Uran S L, Gómez-Casati M E, Guelman L R
1(a) Cátedra de Farmacología, Facultad de Medicina, UBA, CEFYBO-CONICET, Buenos Aires, Argentina.
Instituto de Investigaciones en Ingeniería Genética y Biologia Molecular INGEBI-CONICET, Buenos Aires, Argentina; 3(a) Cátedra de Farmacología, Facultad de Medicina, UBA, Buenos Aires, Argentina.
Int J Dev Neurosci. 2014 Oct;37:41-51. doi: 10.1016/j.ijdevneu.2014.06.002. Epub 2014 Jun 6.
Sound is an important part of man's contact with the environment and has served as critical means for survival throughout his evolution. As a result of exposure to noise, physiological functions such as those involving structures of the auditory and non-auditory systems might be damaged. We have previously reported that noise-exposed developing rats elicited hippocampal-related histological, biochemical and behavioral changes. However, no data about the time lapse of these changes were reported. Moreover, measurements of auditory pathway function were not performed in exposed animals. Therefore, with the present work, we aim to test the onset and the persistence of the different extra-auditory abnormalities observed in noise-exposed rats and to evaluate auditory pathway integrity. Male Wistar rats of 15 days were exposed to moderate noise levels (95-97 dB SPL, 2 h a day) during one day (acute noise exposure, ANE) or during 15 days (sub-acute noise exposure, SANE). Hippocampal biochemical determinations as well as short (ST) and long term (LT) behavioral assessments were performed. In addition, histological and functional evaluations of the auditory pathway were carried out in exposed animals. Our results show that hippocampal-related behavioral and biochemical changes (impairments in habituation, recognition and associative memories as well as distortion of anxiety-related behavior, decreases in reactive oxygen species (ROS) levels and increases in antioxidant enzymes activities) induced by noise exposure were almost completely restored by PND 90. In addition, auditory evaluation shows that increased cochlear thresholds observed in exposed rats were re-established at PND 90, although with a remarkable supra-threshold amplitude reduction. These data suggest that noise-induced hippocampal and auditory-related alterations are mostly transient and that the effects of noise on the hippocampus might be, at least in part, mediated by the damage on the auditory pathway. However, we cannot exclude that a different mechanism might be responsible for the observed hippocampal-related changes.

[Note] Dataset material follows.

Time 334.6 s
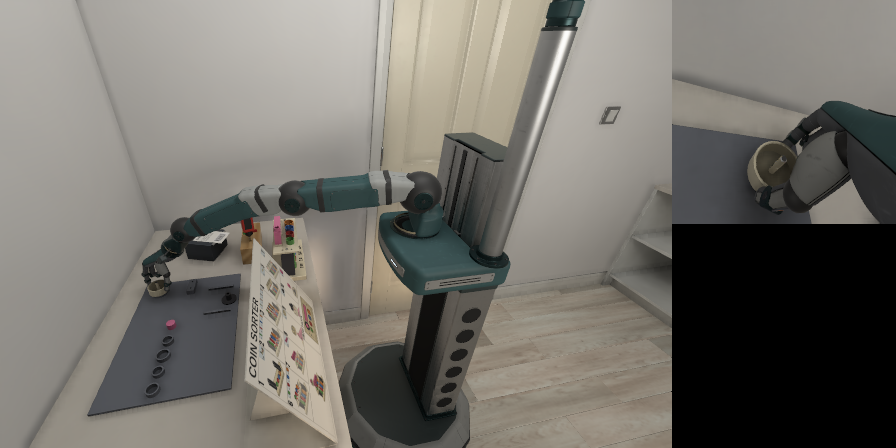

声音是人类与环境接触的重要组成部分,在其整个进化过程中一直是生存的关键手段。由于接触噪音,涉及听觉和非听觉系统结构的生理功能可能会受到损害。我们之前曾报道,暴露于噪音中的发育中大鼠会引发与海马体相关的组织学、生化和行为变化。然而,当时并未报告这些变化的时间间隔数据。此外,也未对暴露动物的听觉通路功能进行测量。因此,在本研究中,我们旨在测试在暴露于噪音的大鼠中观察到的不同听觉外异常的起始和持续情况,并评估听觉通路的完整性。15日龄的雄性Wistar大鼠在一天内(急性噪音暴露,ANE)或15天内(亚急性噪音暴露,SANE)暴露于中等噪音水平(95 - 97 dB SPL,每天2小时)。进行了海马体生化测定以及短期(ST)和长期(LT)行为评估。此外,还对暴露动物的听觉通路进行了组织学和功能评估。我们的结果表明,噪音暴露引起的与海马体相关的行为和生化变化(习惯化、识别和联想记忆受损以及焦虑相关行为扭曲、活性氧(ROS)水平降低和抗氧化酶活性增加)在出生后第90天几乎完全恢复。此外,听觉评估表明,暴露大鼠中观察到的耳蜗阈值升高在出生后第90天恢复正常,尽管超阈值幅度显著降低。这些数据表明,噪音诱导的海马体和听觉相关改变大多是短暂的,并且噪音对海马体的影响可能至少部分是由听觉通路损伤介导的。然而,我们不能排除不同的机制可能导致观察到的与海马体相关的变化。